Over the next few months, the base case is a volatile range with crypto trying to reprice against macro tightening risk and uneven institutional flows. Confirmation would come from sustained flow improvement or a broader easing in rates/oil pressures; otherwise the decoupling can persist.
Structurally, the interview implies crypto is becoming less dependent on broad equity beta and more on its own liquidity and policy drivers. That makes the asset class more idiosyncratic, but also more exposed when macro support weakens.
Crypto volatility is likely to remain strong over the coming months.
Direct opening thesis and closing forecast.
Crypto and traditional financial markets have diverged sharply in the last few months.
He contrasts new highs in equities with crypto weakness since Q4.
The AI subsector is driving much of the stock market strength and breaking the usual correlation with crypto.

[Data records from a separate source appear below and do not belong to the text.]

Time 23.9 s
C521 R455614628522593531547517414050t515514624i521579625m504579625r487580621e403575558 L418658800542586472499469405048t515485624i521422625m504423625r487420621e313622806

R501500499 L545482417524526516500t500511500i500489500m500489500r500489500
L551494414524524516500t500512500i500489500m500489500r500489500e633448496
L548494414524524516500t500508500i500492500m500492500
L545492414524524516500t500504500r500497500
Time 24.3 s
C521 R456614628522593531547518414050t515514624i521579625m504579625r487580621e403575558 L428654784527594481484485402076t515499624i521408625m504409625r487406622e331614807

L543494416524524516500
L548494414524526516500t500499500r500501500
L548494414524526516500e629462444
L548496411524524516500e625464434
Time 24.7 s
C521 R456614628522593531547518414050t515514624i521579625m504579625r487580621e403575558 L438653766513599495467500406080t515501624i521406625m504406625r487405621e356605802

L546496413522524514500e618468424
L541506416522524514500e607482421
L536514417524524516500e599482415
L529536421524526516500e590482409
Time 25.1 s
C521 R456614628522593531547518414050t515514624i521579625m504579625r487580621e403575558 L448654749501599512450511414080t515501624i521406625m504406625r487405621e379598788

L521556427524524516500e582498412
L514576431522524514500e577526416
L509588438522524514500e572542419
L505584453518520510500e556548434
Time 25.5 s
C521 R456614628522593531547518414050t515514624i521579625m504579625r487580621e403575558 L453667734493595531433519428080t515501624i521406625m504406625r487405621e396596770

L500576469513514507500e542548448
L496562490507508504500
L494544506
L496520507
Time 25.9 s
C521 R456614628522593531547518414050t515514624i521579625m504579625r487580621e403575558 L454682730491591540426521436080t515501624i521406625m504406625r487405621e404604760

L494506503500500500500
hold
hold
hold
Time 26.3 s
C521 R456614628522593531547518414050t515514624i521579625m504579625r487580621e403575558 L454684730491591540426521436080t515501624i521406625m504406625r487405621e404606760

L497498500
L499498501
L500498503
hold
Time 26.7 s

He says index strength is concentrated in AI names and that this is distorting cross-market relationships.
What are you seeing in the financial markets themselves and where crypto is based?
Matteo says the crypto market and traditional financial markets have shown strongly different behavior recently. While the S&P 500 and Nasdaq hit new all-time highs, crypto has been in a negative price action from Q4 onward. This divergence is unusual compared to the last 2-3 years, especially after US spot ETF approvals brought institutional money into crypto.